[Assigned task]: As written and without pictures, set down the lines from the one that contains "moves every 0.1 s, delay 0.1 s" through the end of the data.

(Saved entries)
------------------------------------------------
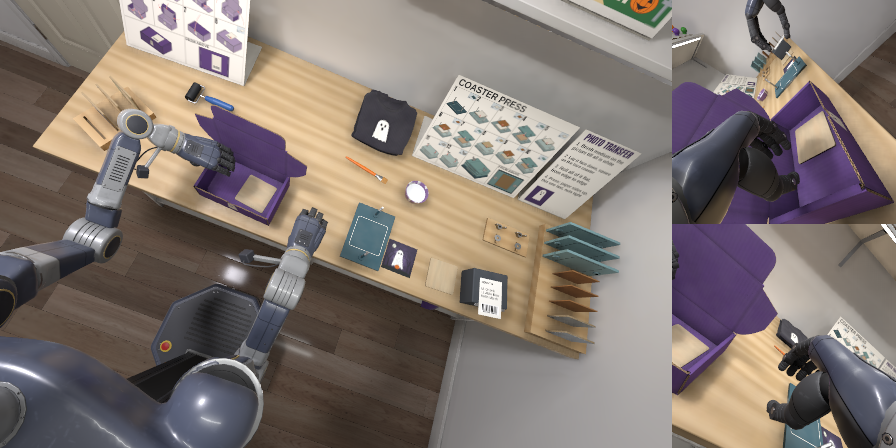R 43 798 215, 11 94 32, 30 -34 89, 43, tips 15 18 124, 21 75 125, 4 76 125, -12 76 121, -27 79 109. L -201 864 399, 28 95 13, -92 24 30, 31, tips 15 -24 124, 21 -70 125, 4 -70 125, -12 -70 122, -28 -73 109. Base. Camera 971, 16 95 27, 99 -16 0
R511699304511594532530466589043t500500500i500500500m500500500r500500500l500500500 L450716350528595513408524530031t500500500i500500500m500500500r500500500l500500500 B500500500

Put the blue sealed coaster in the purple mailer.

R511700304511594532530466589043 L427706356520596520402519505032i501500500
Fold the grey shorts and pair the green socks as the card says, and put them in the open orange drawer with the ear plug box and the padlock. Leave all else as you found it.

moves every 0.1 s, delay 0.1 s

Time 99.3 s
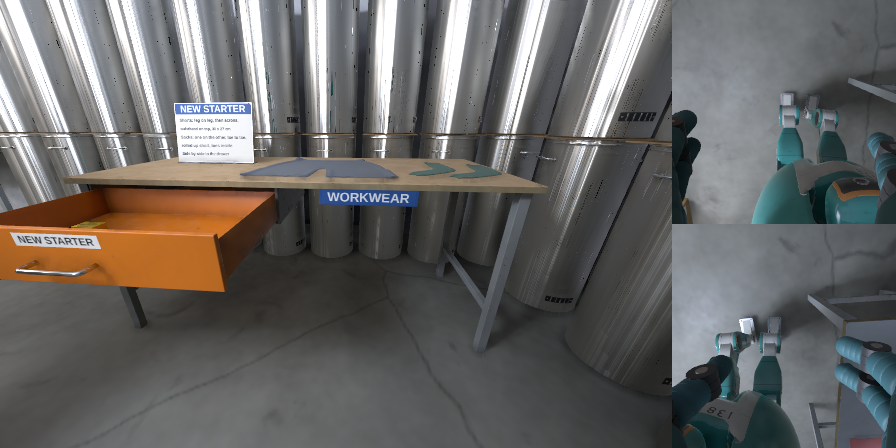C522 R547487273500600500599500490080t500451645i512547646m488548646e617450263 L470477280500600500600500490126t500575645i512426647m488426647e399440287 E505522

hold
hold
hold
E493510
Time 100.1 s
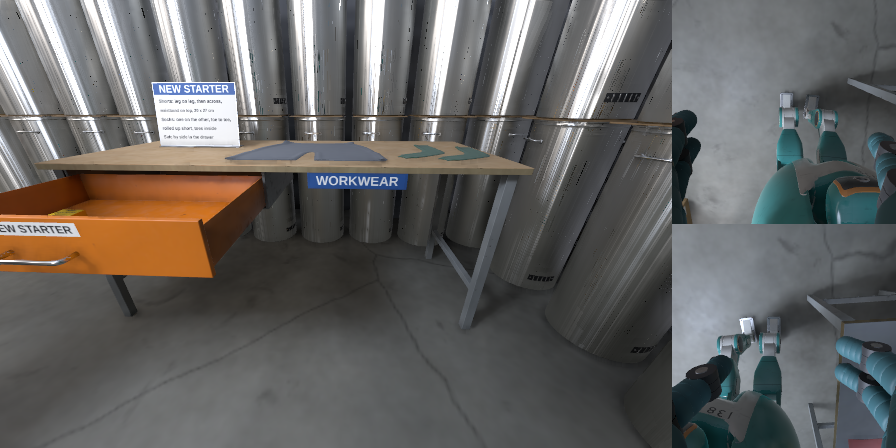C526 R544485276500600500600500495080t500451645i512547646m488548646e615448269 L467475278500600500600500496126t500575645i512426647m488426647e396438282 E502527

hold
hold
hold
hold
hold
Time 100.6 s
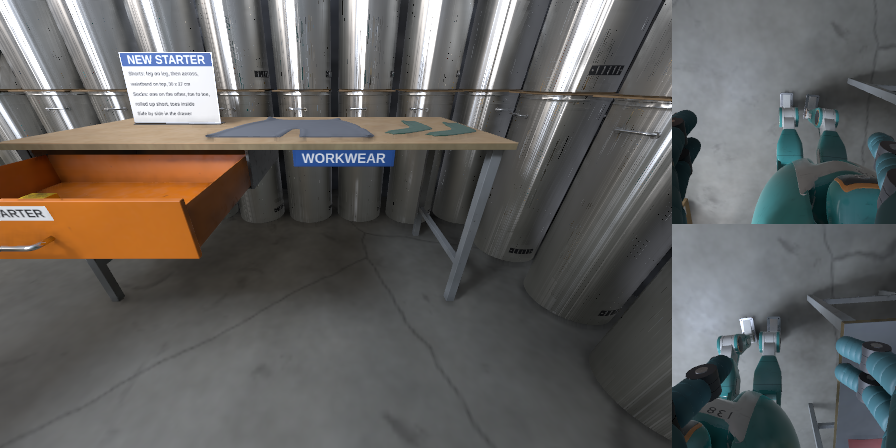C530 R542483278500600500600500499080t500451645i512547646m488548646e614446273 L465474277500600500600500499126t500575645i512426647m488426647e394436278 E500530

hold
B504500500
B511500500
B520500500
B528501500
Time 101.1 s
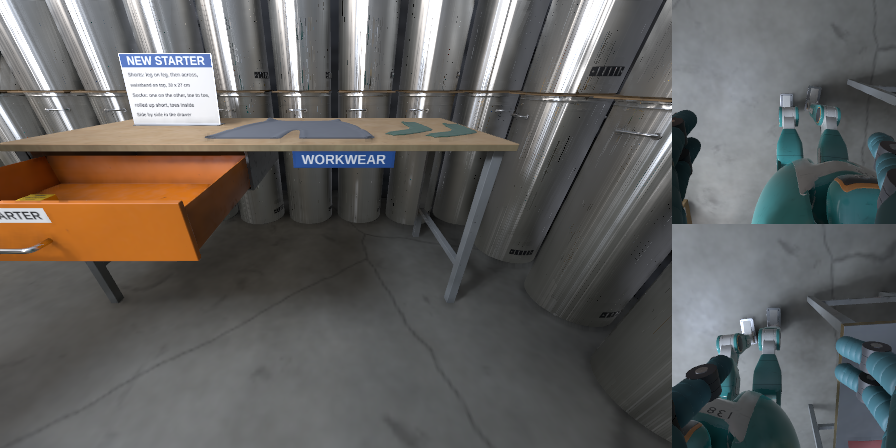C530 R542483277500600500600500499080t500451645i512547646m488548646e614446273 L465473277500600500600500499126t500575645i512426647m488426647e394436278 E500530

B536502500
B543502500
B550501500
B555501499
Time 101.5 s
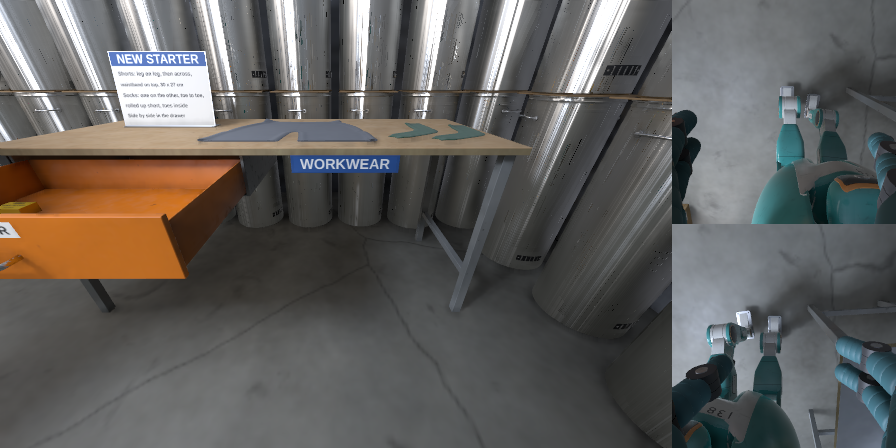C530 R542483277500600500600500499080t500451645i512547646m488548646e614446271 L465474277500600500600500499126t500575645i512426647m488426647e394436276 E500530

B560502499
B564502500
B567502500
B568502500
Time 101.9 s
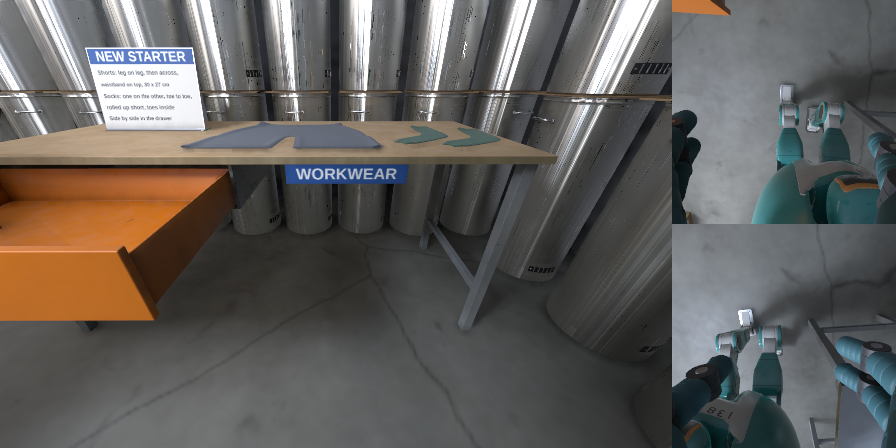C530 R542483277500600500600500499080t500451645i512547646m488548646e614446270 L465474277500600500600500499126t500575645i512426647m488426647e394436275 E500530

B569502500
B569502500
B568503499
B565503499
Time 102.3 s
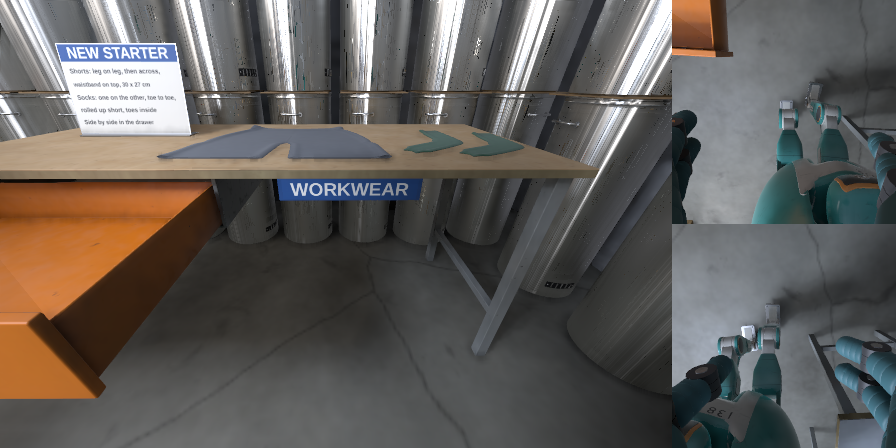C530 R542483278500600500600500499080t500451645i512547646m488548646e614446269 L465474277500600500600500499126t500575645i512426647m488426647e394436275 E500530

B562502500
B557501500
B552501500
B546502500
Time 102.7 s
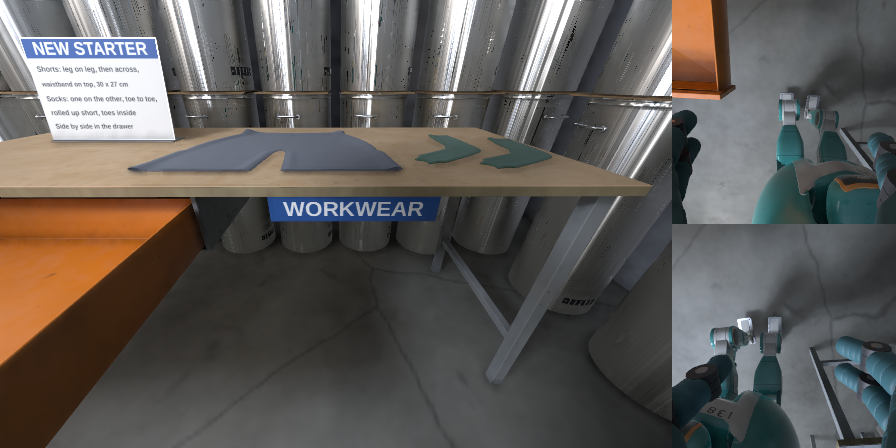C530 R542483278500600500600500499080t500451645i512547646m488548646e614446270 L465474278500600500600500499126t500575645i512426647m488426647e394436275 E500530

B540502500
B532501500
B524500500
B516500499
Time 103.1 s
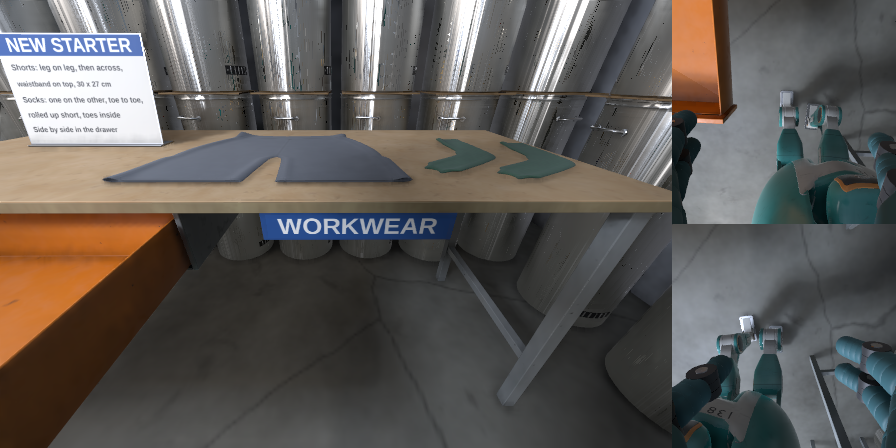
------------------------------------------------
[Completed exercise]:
moves every 0.1 s, delay 0.1 s

Time 99.3 s
C522 R547487273500600500599500490080t500451645i512547646m488548646e617450263 L470477280500600500600500490126t500575645i512426647m488426647e399440287 E505522

hold
hold
hold
E493510
Time 100.1 s
C526 R544485276500600500600500495080t500451645i512547646m488548646e615448269 L467475278500600500600500496126t500575645i512426647m488426647e396438282 E502527

hold
hold
hold
hold
hold
Time 100.6 s
C530 R542483278500600500600500499080t500451645i512547646m488548646e614446273 L465474277500600500600500499126t500575645i512426647m488426647e394436278 E500530

hold
B504500500
B511500500
B520500500
B528501500
Time 101.1 s
C530 R542483277500600500600500499080t500451645i512547646m488548646e614446273 L465473277500600500600500499126t500575645i512426647m488426647e394436278 E500530

B536502500
B543502500
B550501500
B555501499
Time 101.5 s
C530 R542483277500600500600500499080t500451645i512547646m488548646e614446271 L465474277500600500600500499126t500575645i512426647m488426647e394436276 E500530

B560502499
B564502500
B567502500
B568502500
Time 101.9 s
C530 R542483277500600500600500499080t500451645i512547646m488548646e614446270 L465474277500600500600500499126t500575645i512426647m488426647e394436275 E500530

B569502500
B569502500
B568503499
B565503499
Time 102.3 s
C530 R542483278500600500600500499080t500451645i512547646m488548646e614446269 L465474277500600500600500499126t500575645i512426647m488426647e394436275 E500530

B562502500
B557501500
B552501500
B546502500
Time 102.7 s
C530 R542483278500600500600500499080t500451645i512547646m488548646e614446270 L465474278500600500600500499126t500575645i512426647m488426647e394436275 E500530

B540502500
B532501500
B524500500
B516500499
Time 103.1 s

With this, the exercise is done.